En esta revisión, describimos los esquemas de tratamiento actuales y los
aspectos farmacológicos prácticos necesarios a la hora de la
prescripción de los nuevos regímenes de tratamiento de la
tuberculosis drogorresistente.
Palabras
clave: Tuberculosis,
Drogorresistencia, TB-MDR, Farmacología
Recibido: 12/09/2021
Aceptado: 02/12/2022
INTRODUCTION
The global threat of drug-resistant tuberculosis (DR-TB) has promoted
the research of new treatment regimens, new drugs, and repurposed drugs1
(not originally
sold for TB, such as fluoroquinolones, linezolid and clofazimine) together with the
traditionally called “second-line drugs” for the purpose
of improving the efficacy of treatment of these forms of the disease.
The objective of this review is
to briefly analyze current treatment regimens according to international rules, and to describe dosages
in adults and children, mechanisms of action, adverse reactions, and use in cases of renal and liver failure, pregnancy and tuberculous
meningitis, of available drugs
to treat drug-resistant TB.
Thorough review on DR-TB found in2.
There are different DR-TB
categories3-5:
monoresistant TB, caused by strains of Mycobacterium
tuberculosis (Mtb) and resistant
to only one drug, the most
concerning being monoresistance to isoniazid (Hr) and rifampicin (Rr); multidrug-resistant TB
(MDR-TB), which shows resistance
to at least isoniazid (H)
and rifampicin (R); pre-extensively
drug resistant TB
(pre-XDR-TB), which is MDR
and also shows resistance
to one of the antituberculous fluoroquinolones
(levofloxacin or moxifloxacin); and at last, extensively resistant (XDR-TB), which apart from
being pre-XDR-TB, is also resistant to at least bedaquiline or linezolid (group
A of the World Health Organization, WHO).
In
2018, the WHO published a
new classification of drugs
to be used for DR-TB, updated in 20206 (Table 1) and based on the meta-analysis
of individual MDR-TB patients data published by Ahmad et al7.
Treatment regimens
of Hr-TB, Rr-TB and MDR-TB
The treatment recommended by the international guidelines for Hr-TB is a 6-month regimen with four
drugs, without initial phase: levofloxacin, pyrazinamide, rifampicin and ethambutol.
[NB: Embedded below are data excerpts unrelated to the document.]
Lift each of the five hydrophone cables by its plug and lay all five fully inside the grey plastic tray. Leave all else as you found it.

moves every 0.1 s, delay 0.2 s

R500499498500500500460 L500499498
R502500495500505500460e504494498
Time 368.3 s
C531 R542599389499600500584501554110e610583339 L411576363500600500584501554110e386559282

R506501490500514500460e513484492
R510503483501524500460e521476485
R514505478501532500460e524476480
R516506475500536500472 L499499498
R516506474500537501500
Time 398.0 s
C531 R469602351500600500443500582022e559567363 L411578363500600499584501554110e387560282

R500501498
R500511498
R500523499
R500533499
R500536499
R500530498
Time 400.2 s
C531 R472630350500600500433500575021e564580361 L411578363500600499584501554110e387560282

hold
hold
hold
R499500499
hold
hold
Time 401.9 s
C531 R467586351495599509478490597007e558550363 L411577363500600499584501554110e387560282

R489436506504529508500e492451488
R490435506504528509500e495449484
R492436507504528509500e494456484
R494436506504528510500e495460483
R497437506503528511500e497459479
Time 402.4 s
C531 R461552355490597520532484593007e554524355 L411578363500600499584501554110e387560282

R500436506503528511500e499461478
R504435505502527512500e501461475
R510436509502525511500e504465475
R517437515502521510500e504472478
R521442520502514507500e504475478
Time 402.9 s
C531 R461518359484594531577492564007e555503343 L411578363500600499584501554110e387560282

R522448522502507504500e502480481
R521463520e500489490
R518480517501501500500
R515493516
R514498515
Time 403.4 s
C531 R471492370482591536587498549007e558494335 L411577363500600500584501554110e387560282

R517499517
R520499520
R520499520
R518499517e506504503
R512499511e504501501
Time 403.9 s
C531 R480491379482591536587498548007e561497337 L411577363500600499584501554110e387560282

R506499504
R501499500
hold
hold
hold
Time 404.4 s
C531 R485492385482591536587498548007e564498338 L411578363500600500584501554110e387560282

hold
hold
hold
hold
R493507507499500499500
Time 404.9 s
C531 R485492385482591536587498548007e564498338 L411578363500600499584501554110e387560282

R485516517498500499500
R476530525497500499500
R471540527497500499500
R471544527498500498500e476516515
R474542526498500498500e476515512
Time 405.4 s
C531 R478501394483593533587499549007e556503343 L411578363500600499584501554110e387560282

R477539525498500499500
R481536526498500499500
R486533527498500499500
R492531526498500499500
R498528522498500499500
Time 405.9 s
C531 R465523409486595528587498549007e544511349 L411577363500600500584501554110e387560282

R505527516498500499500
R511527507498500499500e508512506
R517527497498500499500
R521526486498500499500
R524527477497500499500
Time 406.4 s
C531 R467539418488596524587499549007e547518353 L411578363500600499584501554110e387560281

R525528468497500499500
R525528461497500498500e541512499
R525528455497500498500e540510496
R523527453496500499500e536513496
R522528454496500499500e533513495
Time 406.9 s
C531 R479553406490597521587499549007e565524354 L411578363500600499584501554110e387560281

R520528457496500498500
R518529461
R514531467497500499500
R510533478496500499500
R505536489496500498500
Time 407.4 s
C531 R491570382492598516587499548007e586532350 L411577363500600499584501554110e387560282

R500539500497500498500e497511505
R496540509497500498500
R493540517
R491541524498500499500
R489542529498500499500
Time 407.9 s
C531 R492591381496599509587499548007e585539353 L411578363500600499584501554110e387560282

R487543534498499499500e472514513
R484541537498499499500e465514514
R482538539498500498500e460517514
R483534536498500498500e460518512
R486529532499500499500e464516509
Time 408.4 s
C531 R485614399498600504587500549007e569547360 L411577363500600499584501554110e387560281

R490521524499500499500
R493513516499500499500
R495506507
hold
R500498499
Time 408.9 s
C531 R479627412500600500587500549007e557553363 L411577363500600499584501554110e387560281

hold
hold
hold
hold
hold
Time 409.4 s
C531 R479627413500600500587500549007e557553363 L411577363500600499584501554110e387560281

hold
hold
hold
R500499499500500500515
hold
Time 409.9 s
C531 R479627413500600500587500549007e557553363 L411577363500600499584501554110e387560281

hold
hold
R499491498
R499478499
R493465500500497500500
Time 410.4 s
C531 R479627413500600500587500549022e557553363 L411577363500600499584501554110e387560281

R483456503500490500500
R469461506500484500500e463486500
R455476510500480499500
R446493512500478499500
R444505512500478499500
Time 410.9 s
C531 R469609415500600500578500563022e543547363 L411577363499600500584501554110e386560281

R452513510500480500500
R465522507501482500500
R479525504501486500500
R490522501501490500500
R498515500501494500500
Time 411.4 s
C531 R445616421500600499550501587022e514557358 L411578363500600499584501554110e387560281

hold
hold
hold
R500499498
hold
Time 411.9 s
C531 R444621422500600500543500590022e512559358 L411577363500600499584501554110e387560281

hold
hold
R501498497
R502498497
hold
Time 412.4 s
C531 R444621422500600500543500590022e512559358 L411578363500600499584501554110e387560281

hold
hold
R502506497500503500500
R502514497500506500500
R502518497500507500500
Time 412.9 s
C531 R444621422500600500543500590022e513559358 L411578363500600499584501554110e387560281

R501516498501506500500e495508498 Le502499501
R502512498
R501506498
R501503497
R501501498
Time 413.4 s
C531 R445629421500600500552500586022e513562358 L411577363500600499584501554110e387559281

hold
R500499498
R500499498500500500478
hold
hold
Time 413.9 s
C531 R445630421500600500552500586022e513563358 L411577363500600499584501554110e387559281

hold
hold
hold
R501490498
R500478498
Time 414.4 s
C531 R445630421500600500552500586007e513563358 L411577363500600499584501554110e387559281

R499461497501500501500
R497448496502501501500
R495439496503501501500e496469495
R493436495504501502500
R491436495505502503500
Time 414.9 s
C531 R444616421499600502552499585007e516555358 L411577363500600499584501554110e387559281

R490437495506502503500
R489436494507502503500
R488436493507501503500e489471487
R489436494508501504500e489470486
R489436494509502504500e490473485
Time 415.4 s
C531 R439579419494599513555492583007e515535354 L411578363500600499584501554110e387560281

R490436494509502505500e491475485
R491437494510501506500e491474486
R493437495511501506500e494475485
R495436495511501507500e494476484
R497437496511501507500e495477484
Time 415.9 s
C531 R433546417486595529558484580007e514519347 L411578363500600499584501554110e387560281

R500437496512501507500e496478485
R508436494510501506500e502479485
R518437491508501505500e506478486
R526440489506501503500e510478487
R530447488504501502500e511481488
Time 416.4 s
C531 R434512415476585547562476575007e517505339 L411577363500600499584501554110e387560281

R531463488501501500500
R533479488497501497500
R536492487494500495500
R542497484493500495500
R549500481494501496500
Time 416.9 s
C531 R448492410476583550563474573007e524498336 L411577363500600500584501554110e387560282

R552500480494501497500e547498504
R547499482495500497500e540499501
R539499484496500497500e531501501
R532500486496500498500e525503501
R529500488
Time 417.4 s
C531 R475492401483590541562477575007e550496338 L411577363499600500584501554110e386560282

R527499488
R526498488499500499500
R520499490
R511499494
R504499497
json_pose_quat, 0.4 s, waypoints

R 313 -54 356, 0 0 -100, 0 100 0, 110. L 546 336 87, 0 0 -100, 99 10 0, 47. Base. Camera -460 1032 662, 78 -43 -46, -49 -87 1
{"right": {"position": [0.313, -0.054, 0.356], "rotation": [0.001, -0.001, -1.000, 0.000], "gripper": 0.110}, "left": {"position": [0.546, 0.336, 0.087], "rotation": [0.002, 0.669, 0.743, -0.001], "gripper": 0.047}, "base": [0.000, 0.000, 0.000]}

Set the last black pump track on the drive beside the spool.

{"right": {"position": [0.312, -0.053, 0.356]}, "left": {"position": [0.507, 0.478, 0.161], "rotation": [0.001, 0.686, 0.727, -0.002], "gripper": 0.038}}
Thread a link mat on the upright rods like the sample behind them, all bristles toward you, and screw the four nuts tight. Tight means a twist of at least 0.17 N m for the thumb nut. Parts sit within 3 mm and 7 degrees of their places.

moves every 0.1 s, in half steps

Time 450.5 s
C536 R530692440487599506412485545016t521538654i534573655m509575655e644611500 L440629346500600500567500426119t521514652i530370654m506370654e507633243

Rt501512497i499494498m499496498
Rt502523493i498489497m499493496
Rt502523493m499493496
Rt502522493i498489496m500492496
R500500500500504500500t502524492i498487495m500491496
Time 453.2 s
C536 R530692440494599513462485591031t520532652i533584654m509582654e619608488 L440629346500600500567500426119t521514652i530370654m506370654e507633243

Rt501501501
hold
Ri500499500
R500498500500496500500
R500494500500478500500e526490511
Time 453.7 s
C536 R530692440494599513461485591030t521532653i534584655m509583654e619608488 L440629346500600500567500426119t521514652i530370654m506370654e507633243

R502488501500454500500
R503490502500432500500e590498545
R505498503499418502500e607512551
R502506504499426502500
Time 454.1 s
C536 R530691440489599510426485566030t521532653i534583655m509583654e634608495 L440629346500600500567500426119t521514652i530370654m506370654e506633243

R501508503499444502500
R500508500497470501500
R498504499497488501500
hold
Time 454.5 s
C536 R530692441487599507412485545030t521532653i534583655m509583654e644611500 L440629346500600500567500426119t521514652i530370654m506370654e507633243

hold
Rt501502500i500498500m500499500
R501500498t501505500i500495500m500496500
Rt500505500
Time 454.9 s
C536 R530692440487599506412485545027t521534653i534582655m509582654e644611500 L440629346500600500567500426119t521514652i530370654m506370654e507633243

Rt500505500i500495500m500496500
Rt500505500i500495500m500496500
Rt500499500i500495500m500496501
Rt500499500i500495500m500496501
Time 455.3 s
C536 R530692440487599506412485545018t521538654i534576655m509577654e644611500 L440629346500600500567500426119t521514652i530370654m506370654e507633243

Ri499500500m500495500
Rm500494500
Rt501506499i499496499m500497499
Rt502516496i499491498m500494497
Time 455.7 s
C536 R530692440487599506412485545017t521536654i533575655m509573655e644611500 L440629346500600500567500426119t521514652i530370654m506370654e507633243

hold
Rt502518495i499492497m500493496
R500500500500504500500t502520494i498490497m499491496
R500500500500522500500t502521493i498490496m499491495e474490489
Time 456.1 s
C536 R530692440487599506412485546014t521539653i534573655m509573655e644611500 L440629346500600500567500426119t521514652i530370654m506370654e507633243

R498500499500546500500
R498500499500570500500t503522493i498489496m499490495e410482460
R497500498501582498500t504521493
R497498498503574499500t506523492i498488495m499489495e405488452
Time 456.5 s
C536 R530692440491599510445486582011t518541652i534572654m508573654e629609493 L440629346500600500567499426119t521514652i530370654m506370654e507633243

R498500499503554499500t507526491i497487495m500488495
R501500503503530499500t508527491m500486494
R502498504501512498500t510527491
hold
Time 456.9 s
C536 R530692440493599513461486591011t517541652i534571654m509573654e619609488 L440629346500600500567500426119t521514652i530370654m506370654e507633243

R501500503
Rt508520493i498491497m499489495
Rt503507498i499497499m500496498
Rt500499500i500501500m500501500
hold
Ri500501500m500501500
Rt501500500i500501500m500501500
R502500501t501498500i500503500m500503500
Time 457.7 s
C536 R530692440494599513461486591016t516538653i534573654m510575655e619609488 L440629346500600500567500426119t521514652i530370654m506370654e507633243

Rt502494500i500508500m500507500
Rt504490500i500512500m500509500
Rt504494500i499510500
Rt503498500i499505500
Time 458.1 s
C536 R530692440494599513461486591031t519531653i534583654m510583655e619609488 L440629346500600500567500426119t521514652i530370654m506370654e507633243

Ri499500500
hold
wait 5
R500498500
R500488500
Treatment duration is determined by
the need to complete 6 months of levofloxacin6,
8.
Rr-TB is a category that arose
from the advent of the rapid
molecular method for
diagnosis called Xpert Mtb RIF, which detects in Mtb, with almost 100% specificity, the presence of the five most common
mutations of the RpoB gene that explain resistance to R9. Given
the fact that approximately 80% of the Rr strains
show additional resistance
to H10
and that a first-line
drug for the treatment of TB has been lost, Rr-TB
should be treated as MDR-TB6, 8.
According to new recommendations,
MDR-TB can be treated with
a 100% oral regimen including
the three drugs of the WHO Group A (bedaquiline, linezolid, fluoroquinolone), together with one
or two drugs
from Group B (cycloserine or clofazimine). Bedaquiline is administered the first 6 months
(see Table
2), and the other three or four
drugs are given throughout the whole treatment, which lasts 18 months (it may
be shortened in mild
cases). Group C drugs would be left as replacement of Groups A and B if they can’t
be used due to resistance or adverse reactions6, 8.
Alternatives to isoniazid
and rifampicin for the treatment of DR-TB
Tables 2 and 3 show every drug, mechanisms
of action, dosage in adults and children, most common adverse reactions, use in renal and liver
failure and pregnancy and passage into CSF (cerebrospinal fluid), a fundamental element in
the treatment of tuberculous meningitis.
Treatment of XDR-TB11-13
As seen in its
definition, it implies resistance to at least H, R, one fluoroquinolone (levo or moxifloxacin) and bedaquiline or linezolid. From
that minimum base of the definition (which already creates
a complicated situation but still leaves
other therapeutic options), resistance can be
extended practically to all
anti-TB drugs. Also, the antibiogram of multi-treated patients doesn’t correlate very well with
the clinical picture, as in MDR-TB, and it is more common to find differences between the phenotypic
and genotypic methods. So, it is important
to ask the patients detailed questions regarding their previous treatments and clinical and bacteriological responses. To sum up, the
design of a regimen for XDR-TB is individualized,
and no guidelines can be provided
as in other forms of DR-TB.
Regimens are indicated with drugs that
show persistent antibiogram
sensitivity plus those that weren’t previously
used, trying to get a minimum number
of potentially effective drugs (3 or 4). In an effort to improve
the diagnosis of these patients, the bedaquiline-delamanid
combination has been used, as well as bedaquiline alone, for one year
of treatment. New regimens such as BPaL (bedaquiline,
pretomanid and linezolid) will provide evidence
on the efficacy
of the new drug, pretomanid, under these circumstances14.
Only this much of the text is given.